あえて、日本で変わらない味を食べたいという思いが。
どうやら、軽くホームシックにかかっているみたいです。早く、この任務を終わらせたいですね。
カレドでたこ焼きバーガーセットを食べていると、店の前で花咲さんと逆ハー軍団が通り過ぎようとしています。

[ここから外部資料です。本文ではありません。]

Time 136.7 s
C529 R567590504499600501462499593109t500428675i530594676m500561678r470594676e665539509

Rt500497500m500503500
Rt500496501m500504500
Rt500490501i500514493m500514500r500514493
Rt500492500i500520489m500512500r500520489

私を見つけると、花咲さんはギョッとして逃げるようにあわてて店の前を通り過ぎました。
残念ですね、今なら逆ハー軍団の古傷を抉り出すよう、楽しくにこやかにお話してあげたのに。
・主人公が、湊と鞠乃の婚約を知らなかったことについて
ぶっちゃけ、聞いてなかったから。
もちろん、この世界のヒロイン花咲桃香も知らない。
・カレド
マ●クのようなもの。
・ダンカン・マレット監督
この世界の映画監督。あらゆるジャンルに手を出し成功している。
だだし、ホラー映画は出来があまり良くない。好きな人は、はまるという感じ。